Se você não esboçou ao menos um sorriso ou é incapaz de reverenciar essa história, você certamente não tem coração e talvez prefira um Lifan 620 prata, com interior cinza e rodas de aço com calotas.
A jornada de Vettel começa com o reflexo da 125S, o segundo carro fabricado por Enzo Ferrari, porém o primeiro a ostentar orgulhosamente seu sobrenome no topo do capô. Era um esportivo de rua e pista feito sobre chassi tubular, e usava suspensão de braços triangulares sobrepostos com mola semi-elíptica na dianteira e eixo rígido na traseira. Seu motor era um V12 de 1,5 litro desenvolvido pelo lendário Gioacchino Colombo, e produzia 118 cv a 6.800 rpm.
Logo em seguida o filme relembra a Ferrari 375F1, que no vídeo aparece rapidamente com o argentino José Froilán González. Foi apenas o segundo Fórmula 1 da Ferrari, porém foi o primeiro carro da Scuderia a vencer na categoria, quando Alberto Ascari faturou o GP da França de 1951.
O modelo seguinte, refletido em uma fachada, é a 250 Testa Rossa de 1957, um esportivo desenhado por Scaglietti e equipado com belo o V12 de três litros de Colombo, com suas tampas de válvulas vermelhas, que foi desenvolvido para competir na classe de três litros do Mundial de Carros Esporte (WSC).
Depois temos uma das 39 250 GTO produzidas entre 1962 e 1964, aparentemente o chassi 3851GT. O modelo dispensa apresentações: foi uma das Ferrari mais vitoriosas de sua época, tendo sido pilotada por caras como Phil Hill e Stirling Moss — e atualmente é o carro mais caro do planeta.
A próxima é a lendária 330 P4, que venceu as 24 Horas de Daytona de 1967 com Lorenzo Bandini e Chris Amon, seguida por outras duas 330 P4. Ela não tinha um motor de sete litros como os Ford GT40; mas a Ferrari apostou no refinamento mecânico de seus carros para compensar a diferença de mais de 3.000 cm³. Um desses refinamentos era a injeção de combustível, que ajudava a produzir 450 cv, chegando a uma potência específica de 114 cv/l, enquanto o Ford GT40 deslocava sete litros para gerar 500 cv (pouco mais de 70 cv/l) com seus carburadores Holley.
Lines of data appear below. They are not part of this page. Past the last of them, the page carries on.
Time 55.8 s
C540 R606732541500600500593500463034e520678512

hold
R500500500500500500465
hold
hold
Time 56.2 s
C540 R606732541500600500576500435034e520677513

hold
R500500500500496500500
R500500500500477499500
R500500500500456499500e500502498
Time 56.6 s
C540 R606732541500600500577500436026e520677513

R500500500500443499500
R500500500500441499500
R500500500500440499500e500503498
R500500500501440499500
Mais adiante, Vettel ultrapassa o caminhão tanque e vê o reflexo da 312T5 de Gilles Villeneuve, o modelo usado na temporada de 1980 da Fórmula 1. Foi uma bela homenagem ao canadense, embora o carro tenha sido o pior de sua carreira.
Ao chegar no circuito de Barcelona, mais uma homenagem a um herói da Scuderia — e do próprio Vettel: a Ferrari F2004 de Michael Schumacher e seu motor V10, com a qual o alemão conquistou seu sétimo título mundial e a Ferrari faturou o mundial de construtores daquele ano.
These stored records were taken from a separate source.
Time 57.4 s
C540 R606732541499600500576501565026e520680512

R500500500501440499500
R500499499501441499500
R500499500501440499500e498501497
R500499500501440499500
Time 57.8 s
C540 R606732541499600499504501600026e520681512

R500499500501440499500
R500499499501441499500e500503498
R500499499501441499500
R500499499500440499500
Nos anos 1950, quando a Ferrari alinhou sua 315F1 pela primeira vez, os demais carros eram produzidos por fabricantes que abandonaram a Fórmula 1 há décadas — ou até mesmo desapareceram. Em 1961 a Lamborghini ainda nem sonhava em fazer carros, mas a Ferrari já estava conquistando seu primeiro título de construtores. Em 1975 a Mercedes completava vinte anos longe das pistas, mas a Ferrari continuava lá, faturando um título de pilotos e outro de construtores. Quando a McLaren lançou seu primeiro carro de rua, a Ferrari já tinha quase 50 anos de estrada. A Lancia já havia sido reduzida a quase nada em 1996, enquanto a Ferrari estava contratando a maior promessa da Fórmula 1 de sua época.
Em 70 anos, fabricantes foram e voltaram, cresceram e desapareceram. E nestas sete décadas a Ferrari foi a constante, a inspiração para todas elas — afinal, a Ferrari era a marca a ser batida. E ela realmente foi em diversas situações. Mas é exatamente daí que vem a grandeza Ferrari — e de todos os que ousaram desafiá-la e vencê-la. Você não entra para a história fazendo o que qualquer um faz.